Moving on from this exploration of Cornwell’s childhood, The Pigeon Tunnel takes on his years in spycraft, and then his work as a novelist. The spectre of Kim Philby’s betrayal of Britain, and the betrayals committed by Cornwell in the line of his own duty, form a throughline here. But this section is also perhaps the least novel in the film; the insights into le Carre’s work that Morris offers will all be familiar to anyone who’s read even the foreword to his republished editions. Le Carre’s work is disillusioned and angry with the espionage business, a refreshing counterpoint to the heroic illusions of James Bond. But the author has always cautioned against praise that he’s received when it’s framed around the idea that his more bleak tone makes the work more “realistic.” If he has a regret about his publishing work, it’s that he sometimes constructed a fantasy in which the secret services are confident puppet masters instead of the reality of an espionage apparatus in shambles, where everyone is acting blindly, or on bad, disorganized information — his MI-6 is called “the Circus” for a reason.
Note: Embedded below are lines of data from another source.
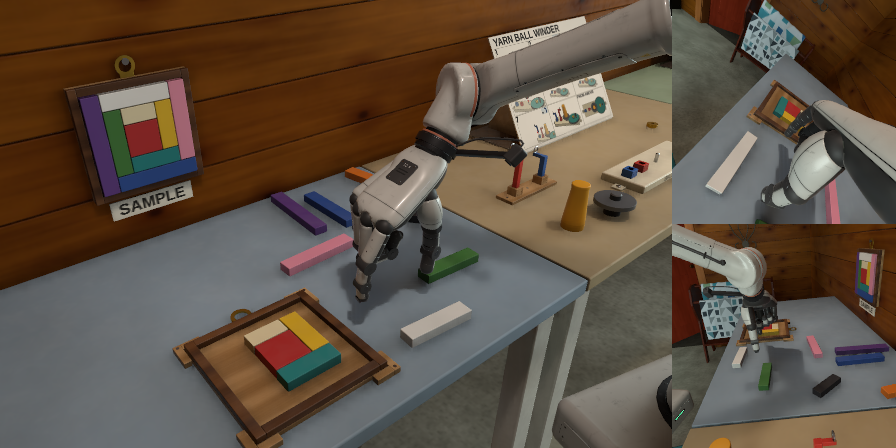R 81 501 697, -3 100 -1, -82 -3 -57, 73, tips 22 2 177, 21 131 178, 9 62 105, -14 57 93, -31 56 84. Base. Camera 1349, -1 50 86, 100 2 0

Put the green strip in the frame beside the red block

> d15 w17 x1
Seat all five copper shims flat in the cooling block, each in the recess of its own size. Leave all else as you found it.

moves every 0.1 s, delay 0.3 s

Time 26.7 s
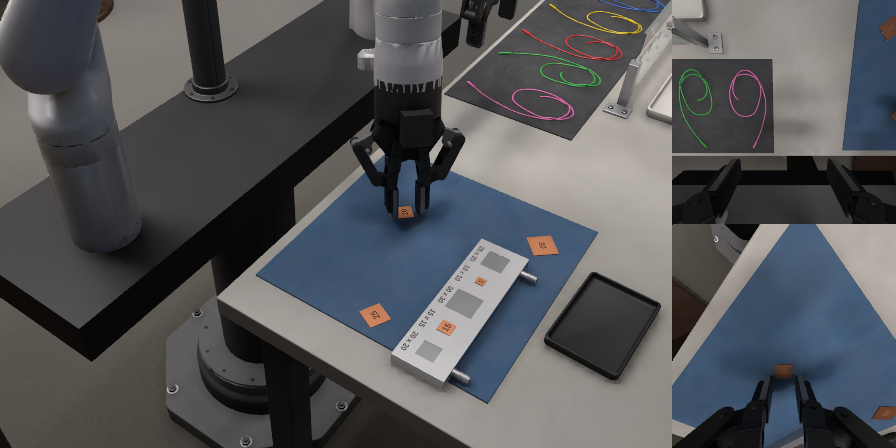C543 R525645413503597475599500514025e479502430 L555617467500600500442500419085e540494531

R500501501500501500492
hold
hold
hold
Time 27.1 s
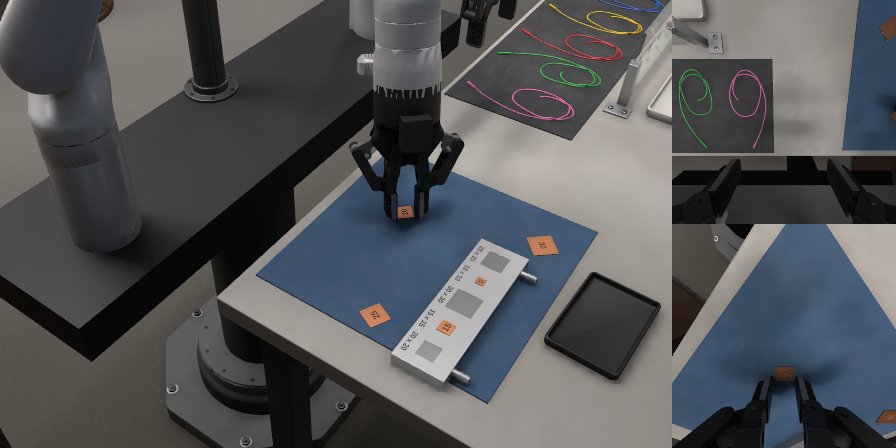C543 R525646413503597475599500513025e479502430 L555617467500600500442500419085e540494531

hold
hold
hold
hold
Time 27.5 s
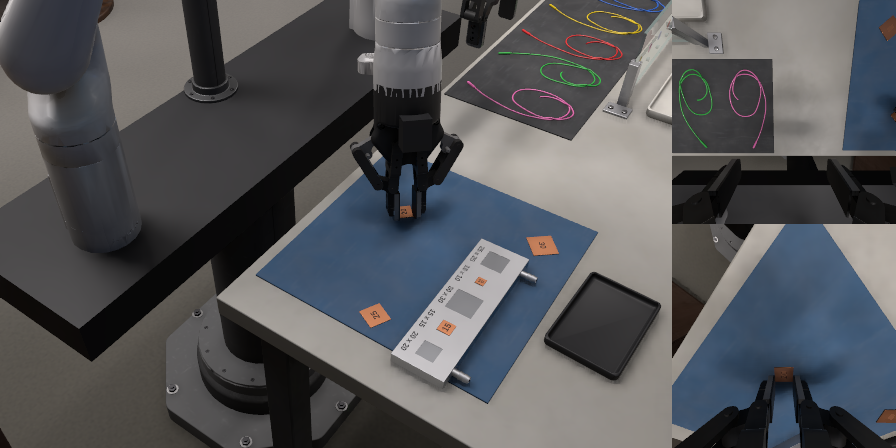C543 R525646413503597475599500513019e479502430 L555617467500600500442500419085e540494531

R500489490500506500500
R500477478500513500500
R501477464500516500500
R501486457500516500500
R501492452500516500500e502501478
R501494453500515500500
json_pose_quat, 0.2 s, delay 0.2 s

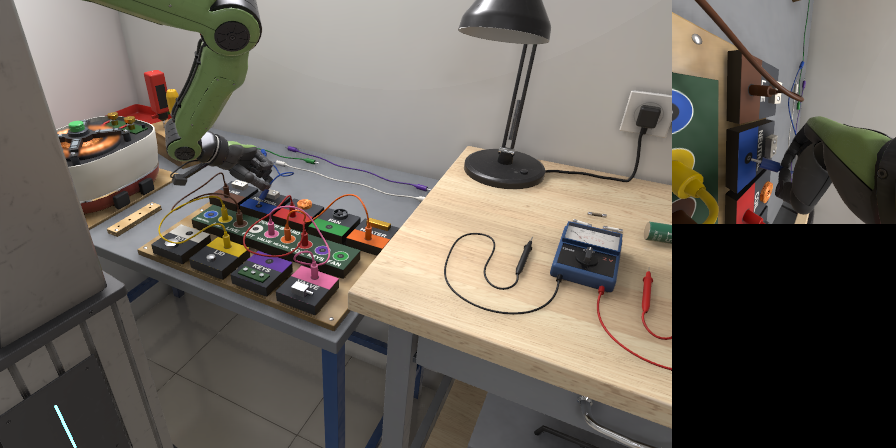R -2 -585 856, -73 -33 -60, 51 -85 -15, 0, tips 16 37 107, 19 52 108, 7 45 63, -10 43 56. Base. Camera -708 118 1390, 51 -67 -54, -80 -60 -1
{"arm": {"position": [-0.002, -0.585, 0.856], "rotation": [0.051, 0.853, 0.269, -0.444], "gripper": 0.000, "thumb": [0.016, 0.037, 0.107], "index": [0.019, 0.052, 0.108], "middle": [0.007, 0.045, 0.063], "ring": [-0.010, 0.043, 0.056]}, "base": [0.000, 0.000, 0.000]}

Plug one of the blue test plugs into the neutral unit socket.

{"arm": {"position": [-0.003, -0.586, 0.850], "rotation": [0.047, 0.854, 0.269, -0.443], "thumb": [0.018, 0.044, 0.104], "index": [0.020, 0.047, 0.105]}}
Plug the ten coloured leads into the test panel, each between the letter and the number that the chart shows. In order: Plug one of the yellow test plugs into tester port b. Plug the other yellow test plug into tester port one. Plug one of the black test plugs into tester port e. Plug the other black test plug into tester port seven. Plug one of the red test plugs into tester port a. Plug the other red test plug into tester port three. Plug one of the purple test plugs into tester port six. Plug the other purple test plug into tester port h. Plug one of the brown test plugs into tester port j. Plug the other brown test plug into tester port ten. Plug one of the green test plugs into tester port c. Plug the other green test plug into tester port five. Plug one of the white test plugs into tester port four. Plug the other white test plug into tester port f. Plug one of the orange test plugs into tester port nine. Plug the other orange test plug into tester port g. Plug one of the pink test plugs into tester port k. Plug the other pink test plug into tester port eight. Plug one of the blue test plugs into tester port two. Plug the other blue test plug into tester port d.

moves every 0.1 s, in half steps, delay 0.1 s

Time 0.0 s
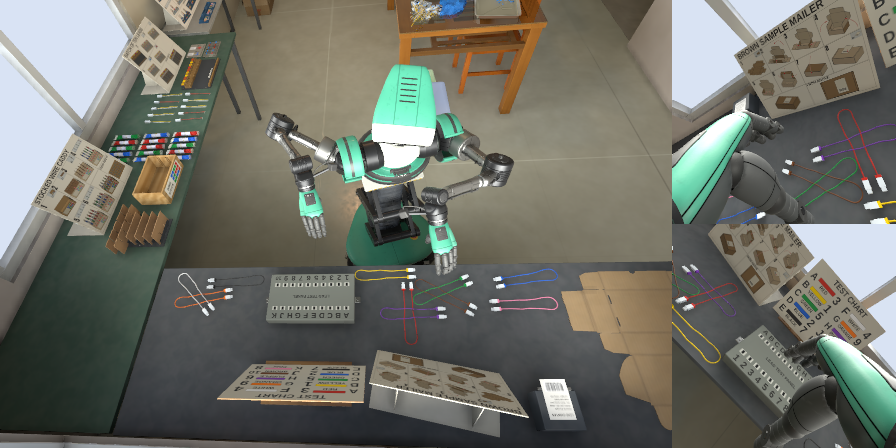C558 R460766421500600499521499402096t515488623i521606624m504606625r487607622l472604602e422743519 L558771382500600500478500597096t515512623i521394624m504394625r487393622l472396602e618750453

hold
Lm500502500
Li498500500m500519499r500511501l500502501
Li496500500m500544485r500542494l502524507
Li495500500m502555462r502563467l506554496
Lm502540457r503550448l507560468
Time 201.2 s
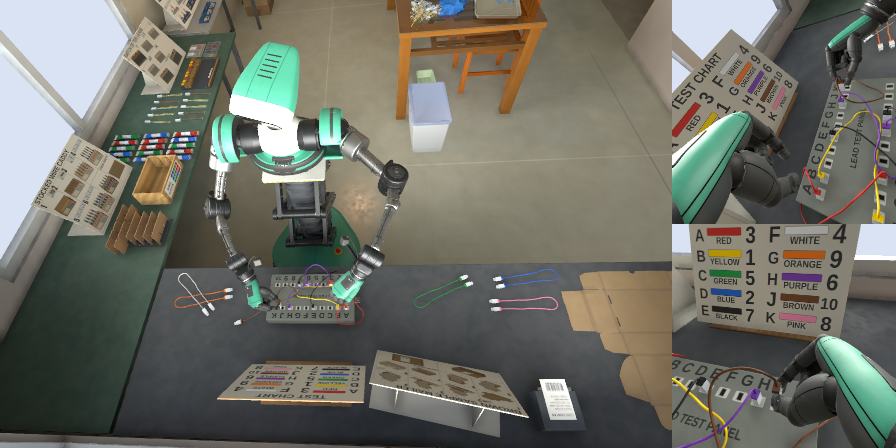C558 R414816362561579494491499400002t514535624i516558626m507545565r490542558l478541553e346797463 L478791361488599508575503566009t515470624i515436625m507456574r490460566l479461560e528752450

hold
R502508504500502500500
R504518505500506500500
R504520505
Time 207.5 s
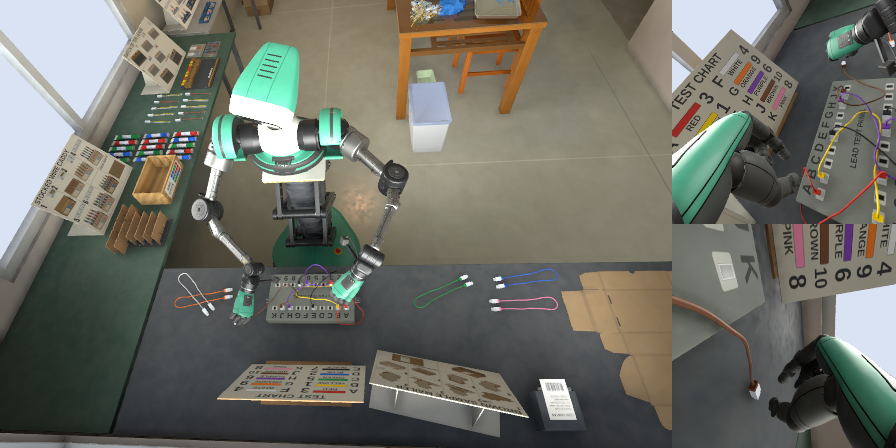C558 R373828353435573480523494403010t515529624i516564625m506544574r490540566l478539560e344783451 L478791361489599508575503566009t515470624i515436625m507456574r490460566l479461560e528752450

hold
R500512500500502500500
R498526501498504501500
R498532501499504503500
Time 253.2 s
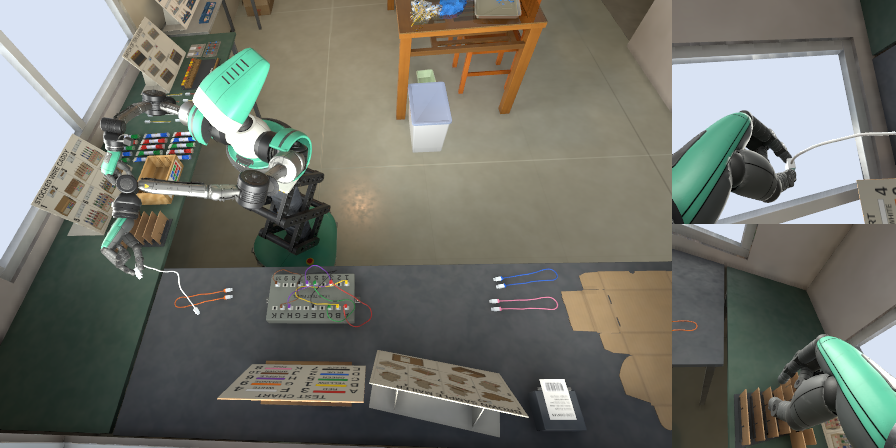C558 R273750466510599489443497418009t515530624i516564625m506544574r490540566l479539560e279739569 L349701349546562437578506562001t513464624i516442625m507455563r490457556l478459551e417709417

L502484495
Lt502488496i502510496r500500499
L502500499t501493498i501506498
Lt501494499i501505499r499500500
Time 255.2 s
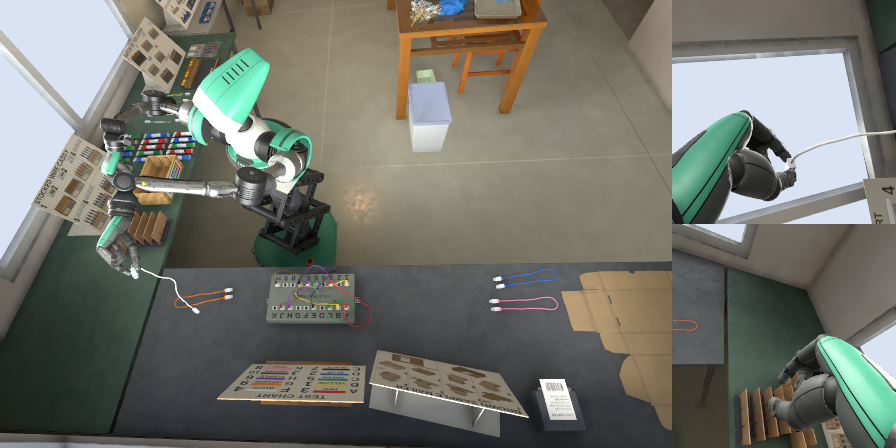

The Pigeon Tunnel’s final half hour jumps back to its subject’s personal life to offer a more in-depth look at le Carre’s relationship with his father, conman Ronnie Cornwell, who was incarcerated for portions of his son’s childhood and whose relationship with le Carre only grew more fraught late in life. What’s here is a psychological portrait of both an author and a spy, an investigation into the root causes for the impulse between both of le Carre’s professions. It’s a compelling narrative, to be sure, but also one that eventually seems in search of a point. Pointedly, there’s no moment where le Carre breaks down in tears or reaches a new realization. And while it’s great that the film is able to avoid such easy dramatics, it also shows Morris butting up against the limits of psychology. Le Carre is an odd subject for the director — not a profoundly evil man like Robert McNamara, Donald Rumsfeld, or Steve Bannon (who can all, Morris proved, be given enough rope with which to hang themselves), nor someone with a strange, compelling story, like the subjects of Tabloid or Gates of Heaven. Instead, this is a man who was part of the Cold War machine and whose work, disillusioned and even-handed as it may be, proceeds from a set of liberal ideological assumptions. Morris, with all his psychoanalytical investigation divested of ideology, can muster few concrete answers about what shaped the most literary of spy novelists. Le Carre is quick to compare himself to the metaphorical room harboring all the secrets of the state: access only reveals the room to be empty. Taken as a final interview with one of the great writers of the second half of the 20th Century, The Pigeon Tunnel is a joy — an engaging time spent with a lively, entertaining mind. As a new documentary from one of the masters of the form, however, it appears minor; a film lacking in purpose and new insight.
DIRECTOR: Errol Morris; CAST: Jake Dove, Charlotte Hamblin, Garry Cooper; DISTRIBUTOR: Apple TV+; STREAMING: October 20; RUNTIME: 1 hr. 32 min.